According to this invention, while a write signal is written by the write circuit onto a signal supply line, the precharge circuit precharges another signal supply line, and, while no write signal is written by the write circuit onto any of the signal supply lines, the precharge circuit precharges the signal supply lines simultaneously. With this arrangement, precharge is performed for a longer time than in a case in which precharge is performed only while writing of write signals onto signal supply lines is suspended or a case in which, while a write signal is written by the write circuit onto a signal supply line, another signal supply line is precharged. As a result, it is possible to precharge the signal supply lines sufficiently.

In addition, according to this invention, the amount of charge that should be supplied to the signal supply lines while the writing of write signals onto the signal supply lines is suspended is smaller than in a case in which precharge is performed only while the writing of write signals onto the signal supply lines is suspended. As a result, it is possible to precharge the signal supply lines even with a precharge power source having relatively low driving capability.

For a fuller understanding of the nature and advantages of the invention, reference should be made to the ensuing detailed description taken in conjunction with the accompanying drawings.

BRIEF DESCRIPTION OF THE DRAWINGS

FIG. 1 is a circuit block diagram illustrating an arrangement of a data signal line driver of a first embodiment of the present invention.

FIG. 2 is a circuit diagram illustrating an arrangement of an example of a switching circuit.

FIG. 3 is a timing chart illustrating signals associated with operation of the data signal line driver of FIG. 1.

FIG. 4 is a figure relating to the data signal line driver of FIG. 1, illustrating a timing chart of each signal and potentials of source bus lines while scanning is suspended and while scanning is performed.

FIG. 5 is a circuit block diagram illustrating an arrangement of a variation example of the data signal line driver of FIG. 1.

FIG. 6 is a circuit block diagram illustrating an arrangement of a data signal line driver of a second embodiment of the present invention.

FIG. 7 is a timing chart illustrating signals associated with operation of the data signal line driver of FIG. 6.

FIG. 8 is a circuit block diagram illustrating an arrangement of a variation example of the data signal line driver of FIG. 6.

FIG. 9 is a circuit block diagram illustrating an arrangement of a data signal line driver of a third embodiment of the present invention.

FIG. 10 is a circuit diagram illustrating an arrangement of an example of the level shift circuit.

FIG. 11 is a timing chart illustrating waveforms of input signals, a node signal, and an output signal of the level shift circuit.

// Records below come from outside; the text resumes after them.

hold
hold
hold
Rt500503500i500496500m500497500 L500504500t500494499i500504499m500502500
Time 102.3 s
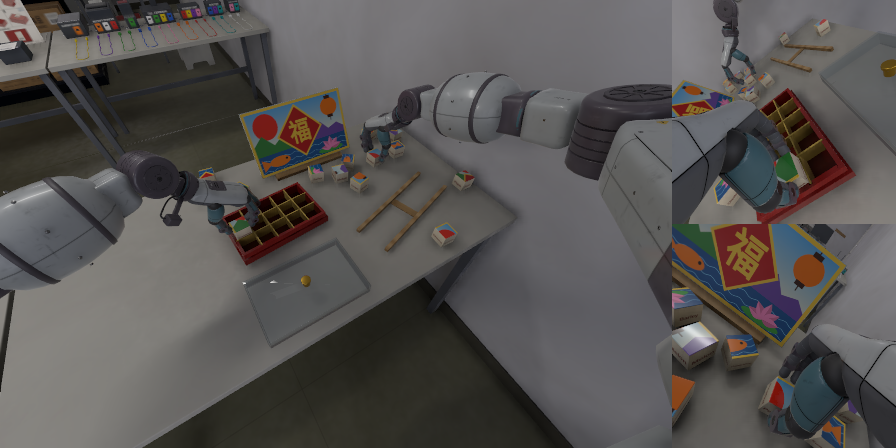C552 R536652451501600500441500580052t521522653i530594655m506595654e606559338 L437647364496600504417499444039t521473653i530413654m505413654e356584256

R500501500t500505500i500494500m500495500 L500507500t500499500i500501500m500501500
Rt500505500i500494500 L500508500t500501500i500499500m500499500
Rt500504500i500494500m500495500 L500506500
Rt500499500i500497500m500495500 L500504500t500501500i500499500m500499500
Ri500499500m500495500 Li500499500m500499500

FIG. 12 is a circuit diagram illustrating an arrangement of another example of the level shift circuit.

FIG. 13 is a timing chart illustrating signals associated with operation of the data signal line driver of FIG. 9.

FIG. 14 is a circuit block diagram illustrating an arrangement of a variation example of the data signal line driver of FIG. 9.

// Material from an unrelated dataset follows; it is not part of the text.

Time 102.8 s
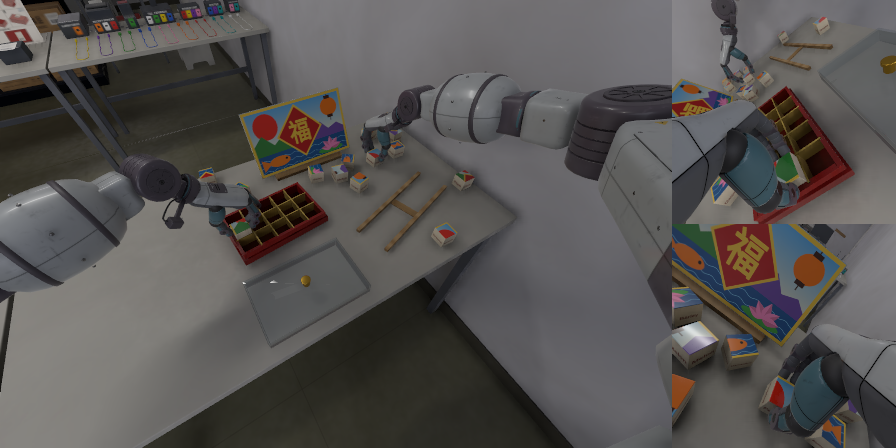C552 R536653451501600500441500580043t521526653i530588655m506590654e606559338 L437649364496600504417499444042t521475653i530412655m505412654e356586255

FIG. 15 is a circuit block diagram illustrating an arrangement of a data signal line driver of a fourth embodiment of the present invention.

FIG. 16 is a timing chart illustrating signals associated with operation of the data signal line driver of FIG. 15.

FIG. 17 is a circuit block diagram illustrating an arrangement of a variation example of the data signal line driver of FIG. 15.

FIG. 18 is a circuit block diagram illustrating an arrangement of a display device of a fifth embodiment of the present invention.

FIG. 19 is a circuit block diagram illustrating an example of an arrangement of a data signal line driver of a sixth embodiment of the present invention.

FIG. 20 is a circuit block diagram illustrating an arrangement of a variation example of the data signal line driver of FIG. 19.

FIG. 21 is a circuit block diagram illustrating an example of another arrangement of the data signal line driver of the sixth embodiment of the present invention.

FIG. 22 is a circuit diagram illustrating an arrangement of a variation example of the data signal line driver of FIG. 19.

FIG. 23 is a circuit block diagram illustrating an example of another arrangement of the data signal line driver of the sixth embodiment of the present invention.

FIG. 24 is a circuit block diagram illustrating an arrangement of a variation example of the data signal line driver of FIG. 23.

FIG. 25 is a circuit block diagram illustrating an arrangement of a part of the data signal line driver of FIG. 23 or FIG. 24.

FIG. 26 is a circuit block diagram illustrating an arrangement of a part of the data signal line driver of FIG. 23 or FIG. 24.

FIG. 27 is a waveform chart illustrating driving waveforms in a normal scanning state in a conventional simultaneous precharge method.

FIG. 28 is a waveform chart illustrating driving waveforms at the time of normal scanning and scanning suspension in the conventional simultaneous precharge method.

FIG. 29 is a waveform chart illustrating waveforms in a normal scanning state in the conventional simultaneous precharge method.

DESCRIPTION OF THE EMBODIMENTS Embodiment 1

With reference to FIGS. 1 to 5, the following describes one embodiment of the present invention.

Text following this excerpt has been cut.